Impressively, the clock, without human assistance and through a system of sliding brass and clanking teeth, can correctly calculate the days of the Catholic religious calendar. That is, if the Strasburg clock is properly maintained (replacing broken gears and whatnot), the clock can calculate what date Easter will fall on in 2074. Even more impressively, this clock contains no electronics and has been running since 1842. Truly this is the clock of ages, designed to measure eternity as its developer intended.

Hayes mentions a new movement to mimic this clock known as the Long Now group who wish to design a clock of their own that can run for the next 10,000 years. Upon reading  this, I felt a little disoriented trying to imagine the Earth and its inhabitants 10,000 years from now. How can we even begin to imagine the culture, language, and technology? Will we even be here? How can anything we have developed now be of any practical use then? But that’s not the point. The developer of Strasburg clock, and now the Long Now group, hoped to not just build impressive structures or to provide any technological advances for the future. Rather they are here to remind us that the future is a worthy investment.

I remember my professor in a New Testament survey course detailing how the Apostle Paul let the Thessalonians have it because of their poor work ethic. The Thessalonians thought Christ was returning soon, and so there was no reason to go to work or educate children. The future was vacant, and so we had one of the original YOLO moments. That attitude still exists today.

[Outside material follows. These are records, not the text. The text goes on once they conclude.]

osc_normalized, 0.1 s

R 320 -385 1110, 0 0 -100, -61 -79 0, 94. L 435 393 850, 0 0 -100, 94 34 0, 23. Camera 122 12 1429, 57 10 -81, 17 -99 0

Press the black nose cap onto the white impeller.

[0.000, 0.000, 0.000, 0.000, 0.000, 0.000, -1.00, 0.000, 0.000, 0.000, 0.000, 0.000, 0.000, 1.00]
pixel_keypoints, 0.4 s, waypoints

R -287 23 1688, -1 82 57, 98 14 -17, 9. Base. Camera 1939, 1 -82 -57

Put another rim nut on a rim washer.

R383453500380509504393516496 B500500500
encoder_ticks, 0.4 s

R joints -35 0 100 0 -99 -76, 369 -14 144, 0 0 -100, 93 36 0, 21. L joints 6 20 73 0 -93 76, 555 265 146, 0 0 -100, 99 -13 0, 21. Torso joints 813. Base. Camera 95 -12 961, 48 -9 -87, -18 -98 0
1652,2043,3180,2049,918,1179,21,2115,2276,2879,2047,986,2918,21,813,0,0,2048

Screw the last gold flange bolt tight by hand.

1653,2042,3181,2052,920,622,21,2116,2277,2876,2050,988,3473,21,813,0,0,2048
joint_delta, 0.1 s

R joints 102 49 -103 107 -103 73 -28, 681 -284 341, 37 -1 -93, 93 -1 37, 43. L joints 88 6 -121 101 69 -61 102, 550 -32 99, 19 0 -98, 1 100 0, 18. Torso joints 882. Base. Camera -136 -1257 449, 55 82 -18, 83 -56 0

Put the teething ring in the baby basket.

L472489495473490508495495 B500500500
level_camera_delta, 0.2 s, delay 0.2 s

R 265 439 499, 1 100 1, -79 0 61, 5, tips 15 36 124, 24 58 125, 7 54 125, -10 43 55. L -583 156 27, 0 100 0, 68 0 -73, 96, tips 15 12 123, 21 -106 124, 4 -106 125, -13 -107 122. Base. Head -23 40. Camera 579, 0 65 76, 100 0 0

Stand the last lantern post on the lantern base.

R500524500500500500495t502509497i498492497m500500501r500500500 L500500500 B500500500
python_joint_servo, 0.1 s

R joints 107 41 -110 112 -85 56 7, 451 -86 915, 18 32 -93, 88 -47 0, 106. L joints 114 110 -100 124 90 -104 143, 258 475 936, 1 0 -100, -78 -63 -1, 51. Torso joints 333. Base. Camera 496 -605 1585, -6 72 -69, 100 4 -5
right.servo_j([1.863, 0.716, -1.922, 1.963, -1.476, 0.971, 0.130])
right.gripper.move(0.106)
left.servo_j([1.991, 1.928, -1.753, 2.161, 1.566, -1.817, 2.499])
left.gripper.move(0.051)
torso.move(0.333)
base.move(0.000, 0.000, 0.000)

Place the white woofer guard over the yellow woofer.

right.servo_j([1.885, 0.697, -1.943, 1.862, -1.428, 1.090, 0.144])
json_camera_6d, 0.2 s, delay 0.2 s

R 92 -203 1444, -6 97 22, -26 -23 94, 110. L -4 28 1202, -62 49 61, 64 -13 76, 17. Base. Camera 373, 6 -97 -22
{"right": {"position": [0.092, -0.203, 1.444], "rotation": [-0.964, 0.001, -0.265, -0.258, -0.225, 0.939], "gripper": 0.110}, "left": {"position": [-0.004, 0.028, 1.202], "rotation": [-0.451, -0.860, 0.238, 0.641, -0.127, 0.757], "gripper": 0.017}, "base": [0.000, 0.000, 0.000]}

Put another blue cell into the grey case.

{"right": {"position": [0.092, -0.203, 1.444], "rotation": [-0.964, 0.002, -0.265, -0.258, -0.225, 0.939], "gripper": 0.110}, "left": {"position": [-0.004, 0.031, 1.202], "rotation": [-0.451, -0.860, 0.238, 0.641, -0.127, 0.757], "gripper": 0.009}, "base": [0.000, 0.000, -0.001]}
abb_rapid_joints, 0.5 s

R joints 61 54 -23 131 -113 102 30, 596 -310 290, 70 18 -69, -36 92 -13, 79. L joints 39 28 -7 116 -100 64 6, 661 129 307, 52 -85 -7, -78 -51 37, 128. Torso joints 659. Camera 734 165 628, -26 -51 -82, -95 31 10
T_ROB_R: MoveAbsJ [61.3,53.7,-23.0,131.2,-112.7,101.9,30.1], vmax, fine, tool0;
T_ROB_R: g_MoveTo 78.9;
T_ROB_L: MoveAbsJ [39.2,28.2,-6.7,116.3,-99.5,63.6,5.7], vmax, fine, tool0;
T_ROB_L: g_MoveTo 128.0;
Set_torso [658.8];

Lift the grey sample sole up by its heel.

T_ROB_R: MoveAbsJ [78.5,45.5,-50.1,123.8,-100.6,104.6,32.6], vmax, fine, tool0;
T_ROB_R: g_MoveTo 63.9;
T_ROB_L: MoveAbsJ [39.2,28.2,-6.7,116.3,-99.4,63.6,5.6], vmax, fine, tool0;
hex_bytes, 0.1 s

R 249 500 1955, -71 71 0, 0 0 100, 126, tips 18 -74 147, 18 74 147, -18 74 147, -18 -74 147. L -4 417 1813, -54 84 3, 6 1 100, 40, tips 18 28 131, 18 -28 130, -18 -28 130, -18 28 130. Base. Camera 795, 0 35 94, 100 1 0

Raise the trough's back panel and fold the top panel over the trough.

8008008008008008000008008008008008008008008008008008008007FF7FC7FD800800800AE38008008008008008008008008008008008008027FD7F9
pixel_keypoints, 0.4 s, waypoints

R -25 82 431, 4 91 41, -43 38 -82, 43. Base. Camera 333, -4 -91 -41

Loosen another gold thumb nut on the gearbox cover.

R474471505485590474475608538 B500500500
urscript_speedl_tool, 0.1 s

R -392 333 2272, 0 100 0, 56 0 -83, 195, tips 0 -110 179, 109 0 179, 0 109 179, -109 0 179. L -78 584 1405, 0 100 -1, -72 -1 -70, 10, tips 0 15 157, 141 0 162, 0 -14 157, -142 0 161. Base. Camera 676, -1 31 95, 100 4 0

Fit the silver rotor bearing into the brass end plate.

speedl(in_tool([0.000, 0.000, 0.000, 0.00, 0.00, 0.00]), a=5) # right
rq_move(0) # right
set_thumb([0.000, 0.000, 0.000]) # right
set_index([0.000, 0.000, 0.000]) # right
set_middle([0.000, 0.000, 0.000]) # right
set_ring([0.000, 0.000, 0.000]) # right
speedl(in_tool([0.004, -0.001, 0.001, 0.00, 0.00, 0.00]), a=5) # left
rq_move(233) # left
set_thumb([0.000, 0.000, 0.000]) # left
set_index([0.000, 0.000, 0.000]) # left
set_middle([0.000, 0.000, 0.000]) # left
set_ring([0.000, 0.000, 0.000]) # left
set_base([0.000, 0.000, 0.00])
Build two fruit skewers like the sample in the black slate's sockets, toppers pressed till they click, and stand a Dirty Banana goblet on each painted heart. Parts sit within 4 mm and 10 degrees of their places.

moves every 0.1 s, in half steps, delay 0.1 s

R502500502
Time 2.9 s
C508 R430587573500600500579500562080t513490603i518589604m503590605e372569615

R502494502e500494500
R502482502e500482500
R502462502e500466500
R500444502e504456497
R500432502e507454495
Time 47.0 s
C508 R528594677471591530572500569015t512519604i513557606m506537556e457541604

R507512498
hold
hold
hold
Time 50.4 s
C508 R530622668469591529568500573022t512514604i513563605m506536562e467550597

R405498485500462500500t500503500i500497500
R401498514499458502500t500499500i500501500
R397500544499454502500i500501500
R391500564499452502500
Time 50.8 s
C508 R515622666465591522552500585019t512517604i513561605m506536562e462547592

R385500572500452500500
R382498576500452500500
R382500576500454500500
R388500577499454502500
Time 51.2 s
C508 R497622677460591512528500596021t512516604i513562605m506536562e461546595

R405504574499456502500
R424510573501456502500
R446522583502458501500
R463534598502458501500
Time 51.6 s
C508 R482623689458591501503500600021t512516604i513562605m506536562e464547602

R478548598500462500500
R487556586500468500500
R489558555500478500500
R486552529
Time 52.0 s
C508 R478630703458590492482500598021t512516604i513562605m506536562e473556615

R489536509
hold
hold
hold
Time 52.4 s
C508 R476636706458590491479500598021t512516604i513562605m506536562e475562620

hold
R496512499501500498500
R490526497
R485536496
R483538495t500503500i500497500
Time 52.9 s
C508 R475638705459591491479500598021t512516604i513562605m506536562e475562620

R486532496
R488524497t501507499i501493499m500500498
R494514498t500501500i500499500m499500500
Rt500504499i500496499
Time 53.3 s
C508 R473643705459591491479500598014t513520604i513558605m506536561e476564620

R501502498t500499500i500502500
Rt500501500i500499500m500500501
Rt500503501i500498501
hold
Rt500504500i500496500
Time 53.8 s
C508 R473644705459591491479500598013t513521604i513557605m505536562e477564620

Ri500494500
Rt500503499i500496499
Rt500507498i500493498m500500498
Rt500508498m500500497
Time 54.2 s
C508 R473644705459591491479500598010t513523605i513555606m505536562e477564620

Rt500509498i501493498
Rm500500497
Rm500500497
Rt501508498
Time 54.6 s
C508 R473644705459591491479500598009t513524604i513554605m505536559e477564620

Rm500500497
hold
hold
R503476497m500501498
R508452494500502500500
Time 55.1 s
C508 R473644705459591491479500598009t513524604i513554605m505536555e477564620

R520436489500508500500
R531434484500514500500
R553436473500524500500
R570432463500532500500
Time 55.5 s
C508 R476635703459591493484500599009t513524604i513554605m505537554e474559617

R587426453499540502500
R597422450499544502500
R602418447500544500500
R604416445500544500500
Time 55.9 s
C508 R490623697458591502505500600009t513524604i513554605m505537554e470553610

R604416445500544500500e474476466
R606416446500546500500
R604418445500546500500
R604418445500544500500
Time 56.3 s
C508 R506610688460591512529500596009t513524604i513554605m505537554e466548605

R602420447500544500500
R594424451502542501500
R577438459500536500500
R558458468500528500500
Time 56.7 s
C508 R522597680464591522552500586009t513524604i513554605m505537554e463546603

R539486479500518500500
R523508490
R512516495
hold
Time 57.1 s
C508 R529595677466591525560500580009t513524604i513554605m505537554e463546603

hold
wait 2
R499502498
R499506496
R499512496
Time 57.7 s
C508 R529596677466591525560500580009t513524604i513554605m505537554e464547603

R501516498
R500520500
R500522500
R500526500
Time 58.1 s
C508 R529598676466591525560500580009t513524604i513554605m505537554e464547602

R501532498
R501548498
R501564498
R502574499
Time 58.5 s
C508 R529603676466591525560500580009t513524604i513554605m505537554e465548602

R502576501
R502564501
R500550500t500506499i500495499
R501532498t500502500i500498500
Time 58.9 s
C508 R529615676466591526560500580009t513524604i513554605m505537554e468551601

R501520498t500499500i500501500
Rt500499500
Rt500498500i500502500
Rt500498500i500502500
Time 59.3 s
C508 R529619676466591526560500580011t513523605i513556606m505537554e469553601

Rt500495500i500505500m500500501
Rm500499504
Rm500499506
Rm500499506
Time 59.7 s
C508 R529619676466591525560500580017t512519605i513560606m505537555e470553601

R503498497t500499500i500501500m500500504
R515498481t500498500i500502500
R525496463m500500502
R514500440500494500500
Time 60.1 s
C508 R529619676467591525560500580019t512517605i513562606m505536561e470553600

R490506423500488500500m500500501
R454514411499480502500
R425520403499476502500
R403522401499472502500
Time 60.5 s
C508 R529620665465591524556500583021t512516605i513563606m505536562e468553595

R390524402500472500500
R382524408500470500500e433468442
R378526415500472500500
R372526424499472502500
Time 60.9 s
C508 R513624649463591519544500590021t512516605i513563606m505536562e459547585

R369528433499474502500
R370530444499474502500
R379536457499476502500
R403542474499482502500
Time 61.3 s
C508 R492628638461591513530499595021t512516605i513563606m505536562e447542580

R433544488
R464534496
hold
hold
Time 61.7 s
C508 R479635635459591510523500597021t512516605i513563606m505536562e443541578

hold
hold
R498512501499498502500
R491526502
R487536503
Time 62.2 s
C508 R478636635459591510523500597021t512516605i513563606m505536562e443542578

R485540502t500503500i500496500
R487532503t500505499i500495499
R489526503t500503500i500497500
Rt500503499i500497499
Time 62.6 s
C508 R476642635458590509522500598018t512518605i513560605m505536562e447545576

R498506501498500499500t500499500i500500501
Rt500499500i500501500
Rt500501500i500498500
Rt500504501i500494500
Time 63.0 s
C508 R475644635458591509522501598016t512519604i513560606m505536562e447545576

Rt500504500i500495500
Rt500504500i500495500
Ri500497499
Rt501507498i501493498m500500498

I am all about carpe diem. Let’s seize the day for sure. Time is a resource we must all spend, and wisdom says to use it all to its potential. May we always look to the present. However, as I sit on my couch in Jackson, I am also looking towards a structure of spinning gears in Strasburg. Even now, there is a reminder of mechanical brass turning, whirring, sliding, and clanking reminding us that though the present is in our grasp, the future needs us. The future is our responsibility. Carpe postremo, seize the future!